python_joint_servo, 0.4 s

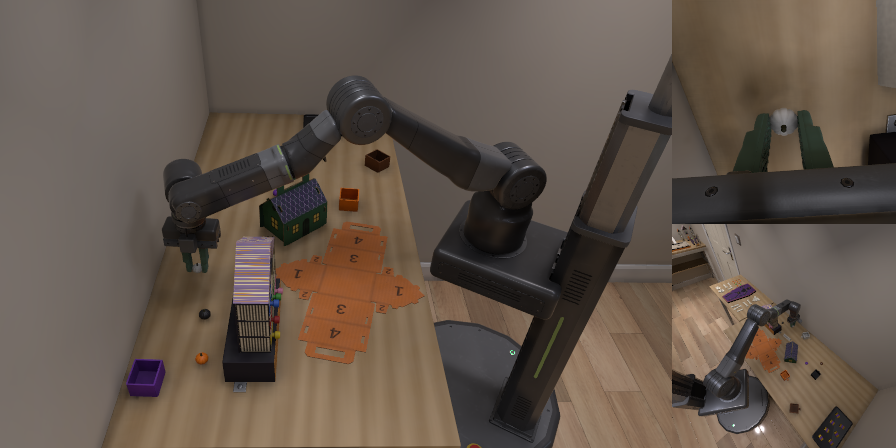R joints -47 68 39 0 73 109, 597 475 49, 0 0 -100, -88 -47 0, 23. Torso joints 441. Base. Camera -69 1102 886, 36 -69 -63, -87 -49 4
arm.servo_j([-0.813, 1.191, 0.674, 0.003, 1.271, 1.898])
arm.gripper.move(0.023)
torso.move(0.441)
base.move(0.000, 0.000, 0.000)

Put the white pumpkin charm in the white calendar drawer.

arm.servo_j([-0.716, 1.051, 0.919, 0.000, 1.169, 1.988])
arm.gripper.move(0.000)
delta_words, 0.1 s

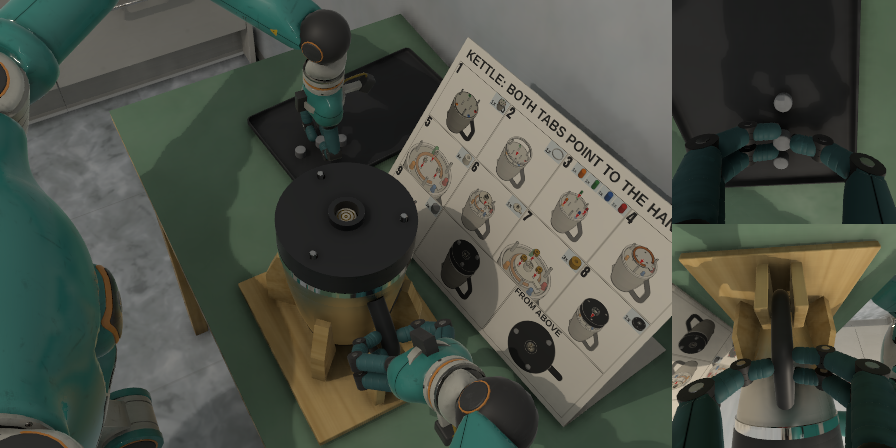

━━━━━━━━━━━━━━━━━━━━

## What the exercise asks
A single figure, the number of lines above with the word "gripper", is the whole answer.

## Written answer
2